Now, as we begin our offering to God, will you bow with me in prayer!


Let's join in songs of praise to God at this time. Our first song of the day reminds us of one of the greatest promises from our God. So won't you do your part in this worship to God, as we sing together, "How Beautiful Heaven Must Be."

(SONG # 1)


Earlier we read about many of the great attributes of our God. One which David specifically mentioned was "Mercy." He proclaimed, "our God is merciful!" In James 3:17, we read that the "wisdom from above," includes being "full of mercy!" Here we learn not only that God is to be all merciful, but that we are to be all merciful as well.

I want you to hear another great passage in the book of Psalms that shows just how much David understood about the mercy of God.

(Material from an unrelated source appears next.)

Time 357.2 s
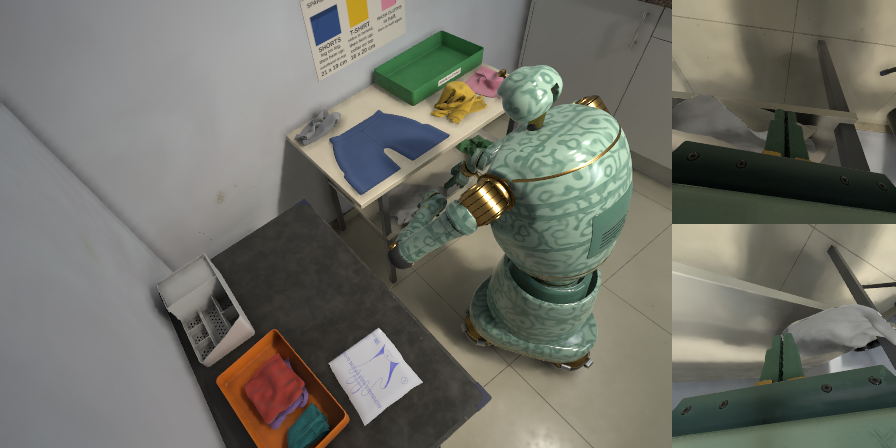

In Chapter 51, verses 1, we read, "Have mercy upon me, O God, According to Your loving kindness; According to the multitude of Your tender mercies, Blot out my transgressions." In this verse we hear the plea of a child of God, requesting the mercy of God on him, although he had transgressed God's Will. In the same passage down in verse 3, David confirms his sin, "For I acknowledge my transgressions, And my sin is always before me." Wow, what an eye opener.

Like King David we are often guilty of sin, but the great news is that we can be forgiven by God who is all merciful. That's exactly what David was asking God to do in verse 2 of our text, where we read, "Wash me thoroughly from my iniquity, And cleanse me from my sin."

As Christians today, we read of a similar promise through the blood of Jesus Christ. Let's read together from Hebrews 8:12, "For I will be merciful to their unrighteousness, and their sins and their lawless deeds I will remember no more." Did you catch all of that? Because of our merciful God, Jesus came and died on this earth to enact a new and better covenant. It is through this covenant that we have the opportunity of the forgiveness of sins unto salvation. And when God forgives our sins, He has proclaimed I will remember them no more. To God be the glory! Are you serving such a loving and merciful God this day? If not, choose today to obey His Will, be saved and to live thereafter faithful in His Kingdom.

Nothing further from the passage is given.